Przedsiębiorca od podróbek od kilku miesięcy chodzi z głową podniesiona wysoko. Został posłem na Sejm RP. Fotr. arturdebski.pl
Przedsiębiorca od podróbek od kilku miesięcy chodzi z głową podniesiona wysoko. Został posłem na Sejm RP. Fotr. arturdebski.pl

Agencja Bezpieczeństwa Wewnętrznego przyznała posłowi Ruchu Palikota certyfikat bezpieczeństwa, dzięki któremu ma on wgląd w informacje ściśle tajne i kontroluje służby specjalne. Artur Dębski zasiada w Sejmowej Komisji ds. Służb Specjalnych. Problem w tym, że grozi mu 5 lat więzienia za poważne przestępstwo gospodarcze – informuje „Rzeczpospolita”.

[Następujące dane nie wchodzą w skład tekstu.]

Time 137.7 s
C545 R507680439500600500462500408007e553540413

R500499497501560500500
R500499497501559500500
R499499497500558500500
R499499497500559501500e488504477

Dotychczas ABW odmawiała osobom oskarżonym przyznawania certyfikatu. Dotknęło to m.in. Mariusza Kamińskiego, po przedstawieniu mu zarzutów o przekroczenie uprawnień przy rozpracowywaniu afery gruntowej (jak stwierdził sąd – bezpodstawnych).

Takiej sytuacji jak z Dębskim jeszcze nie było.

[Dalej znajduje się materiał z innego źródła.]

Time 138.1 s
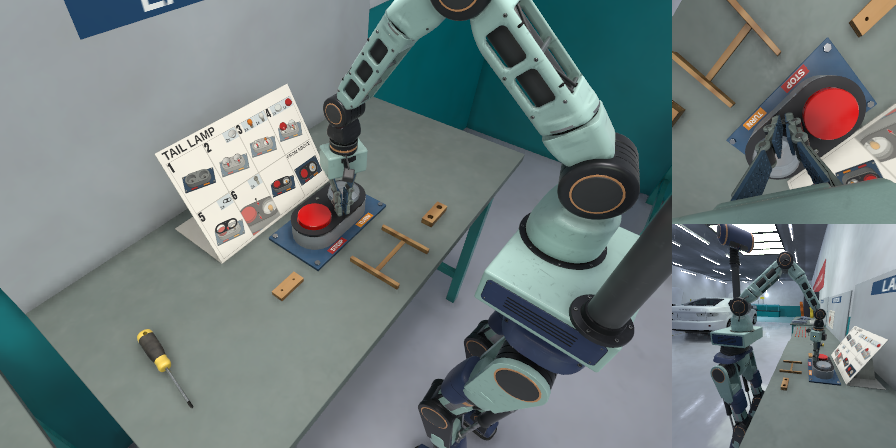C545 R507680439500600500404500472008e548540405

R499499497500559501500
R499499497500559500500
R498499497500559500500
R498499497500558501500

Posłowie opozycji mówią o skandalu, a parlamentarzysta od Palikota udaje, że problem nie istnieje.

Dębski pytany o sprawę przez „Rz” długo próbował przekonywać, że oskarżonym w żadnej sprawie nie jest:

Nie mam żadnych zarzutów, nic nie wiem o żadnej sprawie. Kiedyś była, ale już dawno wygrałem.

Dopiero, kiedy dziennikarze powiedzieli o szczegółach śledztwa, posłowi wróciła pamięć i przyznał, że „coś jest na rzeczy".

Owo „coś” to podrabianie markowych torebek, portfeli i etui do telefonów. Firma Portfex, współzależąca do Dębskiego produkowała je z logo renomowanych firm Louis Vuitton oraz Burberry. Policjanci zabezpieczyli 3335 sztuk takiego towaru. Oryginały kosztowałyby 3,5 mln zł.

Od ponad roku ma zarzuty łamania ustawy o własności przemysłowej, za co grozi od pół roku do pięciu lat więzienia.

Prokuratura z sądem spierają się, kto ma wystąpić o uchylenie mu immunitetu. Tymczasem ABW po wnikliwej kontroli przyznała posłowi certyfikat dostępu do ściśle tajnych informacji. Dlaczego? Tego rzecznik Agencji nie zdradza zasłaniając się… ustawą o ochronie informacji niejawnych.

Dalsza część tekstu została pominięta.